Yes, mathematics is an art, and every calculation in math class is analogous to a study of how to express or exercise some idea. If it is a little recondite, can we not say the same for contemporary art, or atonal music? If the subject or the expression is a little recherche, perhaps this puts mathematics in good company (or perhaps one might say in practise that it puts the other pieces of difficult to appreciate art in good company). But undoubtedly mathematics has many of the features of an art whose purpose is to explore an idea. Back of the envelope calculations are hasty sketches; we even call them "proof sketches", though the sketch is not of the proof but of the idea that the proof itself is meant to convey, just as a sketch is developed upon in portraiture.
If the art objects of mathematics are not as unique, it is merely because the techniques of mathematics are easy enough to grasp, for enough others, that it is an art uniquely amenable to forgery — except that we don't think in terms of forgery, because as an art the priority of mathematics is not so much unique expression as elegant expression (can you forge the art of a dancer?).
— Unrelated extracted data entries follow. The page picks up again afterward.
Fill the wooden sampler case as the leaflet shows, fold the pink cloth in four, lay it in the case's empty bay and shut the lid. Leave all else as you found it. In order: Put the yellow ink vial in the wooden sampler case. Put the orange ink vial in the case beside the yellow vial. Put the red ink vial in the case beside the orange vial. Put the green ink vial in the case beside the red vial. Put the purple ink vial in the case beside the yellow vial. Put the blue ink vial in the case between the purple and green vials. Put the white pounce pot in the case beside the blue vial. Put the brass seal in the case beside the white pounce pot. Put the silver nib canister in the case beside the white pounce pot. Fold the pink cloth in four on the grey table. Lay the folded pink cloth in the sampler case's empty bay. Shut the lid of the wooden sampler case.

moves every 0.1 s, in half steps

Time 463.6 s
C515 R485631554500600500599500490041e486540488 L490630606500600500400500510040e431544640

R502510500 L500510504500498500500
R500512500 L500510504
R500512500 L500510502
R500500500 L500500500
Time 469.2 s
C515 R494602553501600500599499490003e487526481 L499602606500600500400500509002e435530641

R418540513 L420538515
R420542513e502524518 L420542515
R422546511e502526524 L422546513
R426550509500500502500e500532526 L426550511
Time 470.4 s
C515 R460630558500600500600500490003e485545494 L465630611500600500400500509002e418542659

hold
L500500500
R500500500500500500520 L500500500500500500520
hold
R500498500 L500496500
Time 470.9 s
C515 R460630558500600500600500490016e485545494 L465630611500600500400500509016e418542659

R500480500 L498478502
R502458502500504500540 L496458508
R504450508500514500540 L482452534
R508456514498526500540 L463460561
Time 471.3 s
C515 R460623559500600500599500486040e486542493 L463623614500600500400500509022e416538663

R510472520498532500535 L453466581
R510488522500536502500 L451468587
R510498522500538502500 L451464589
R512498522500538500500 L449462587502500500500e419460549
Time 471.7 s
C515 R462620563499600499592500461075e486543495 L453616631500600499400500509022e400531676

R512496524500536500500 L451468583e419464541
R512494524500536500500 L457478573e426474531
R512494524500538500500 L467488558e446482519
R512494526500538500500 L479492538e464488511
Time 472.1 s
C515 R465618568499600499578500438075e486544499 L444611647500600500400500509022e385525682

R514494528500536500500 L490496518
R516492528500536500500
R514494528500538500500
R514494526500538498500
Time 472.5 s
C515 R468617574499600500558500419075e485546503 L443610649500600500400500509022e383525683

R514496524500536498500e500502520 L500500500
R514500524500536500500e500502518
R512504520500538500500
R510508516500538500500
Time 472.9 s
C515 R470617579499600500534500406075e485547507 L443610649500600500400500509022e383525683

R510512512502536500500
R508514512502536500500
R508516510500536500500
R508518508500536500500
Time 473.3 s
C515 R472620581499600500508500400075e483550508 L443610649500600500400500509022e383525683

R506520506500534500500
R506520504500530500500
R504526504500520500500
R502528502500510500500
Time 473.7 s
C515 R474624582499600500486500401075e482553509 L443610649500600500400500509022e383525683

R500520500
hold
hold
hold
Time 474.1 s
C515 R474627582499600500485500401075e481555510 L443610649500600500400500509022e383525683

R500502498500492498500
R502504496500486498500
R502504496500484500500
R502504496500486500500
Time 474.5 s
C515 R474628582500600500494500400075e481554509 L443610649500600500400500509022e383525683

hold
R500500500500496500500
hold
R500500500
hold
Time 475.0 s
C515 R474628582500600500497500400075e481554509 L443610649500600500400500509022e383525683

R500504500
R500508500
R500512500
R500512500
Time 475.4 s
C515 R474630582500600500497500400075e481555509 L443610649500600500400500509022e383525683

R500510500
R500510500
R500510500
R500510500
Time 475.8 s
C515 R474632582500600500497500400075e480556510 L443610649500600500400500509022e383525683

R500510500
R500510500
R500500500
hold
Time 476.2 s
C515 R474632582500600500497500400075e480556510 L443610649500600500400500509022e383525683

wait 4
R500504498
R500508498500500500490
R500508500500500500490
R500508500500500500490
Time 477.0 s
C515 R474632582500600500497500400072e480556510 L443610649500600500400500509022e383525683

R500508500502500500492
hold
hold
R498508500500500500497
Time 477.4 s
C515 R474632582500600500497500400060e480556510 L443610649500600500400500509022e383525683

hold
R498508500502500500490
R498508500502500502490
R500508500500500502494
This is in part because we use the representations we create to try to better grasp at a difficult subject; and as far as pride and professionalism are concerned, first expression is what most people obsess over (as with other works of art as distinct from their forgeries).
As for the final question — can there be a melancholic mathematics, a joyful algebra? — though economics may be called a "dismal science" (where the latter part of the term is perhaps an unsupported allegation), I don't think this is the point. Does Excher's Angels and Demons have an emotional impact? Perhaps if one is strongly religious; but what of his other works, such as Metamorphosis II?

What emotion does this provoke? From personal experience, and that of many I've known, there are perhaps only two clear emotions that it provokes, which may or may not be distinct: intrigue and wonder. The audience may be narrow in which mathematics provokes such responses, but this is exactly why many people are drawn to it: for whatever reason, many are transfixed by the ability of mathematics to express relationships. While there may not be many artists such as Escher who provoke such an immediate but relatively abtracted intellectual appreciation (he's no Van Gogh or Michelangelo, after all: one mounts an Escher on the wall for different surface reasons than one does Starry Night), at least in Escher we can see that there is precedent in the visual arts, by a non-mathematician, of someone whose work provokes a very similar response — and anecdotally, in a very similar collection of people — the same general response as mathematics.
Thus I would say that mathematics is an art; and that if you insist that it is not an art, that there is then no sharp dividing line between art and mathematics, as one can gradually and subtly shift between the two subjects much as Escher shifted between the forms in his own art.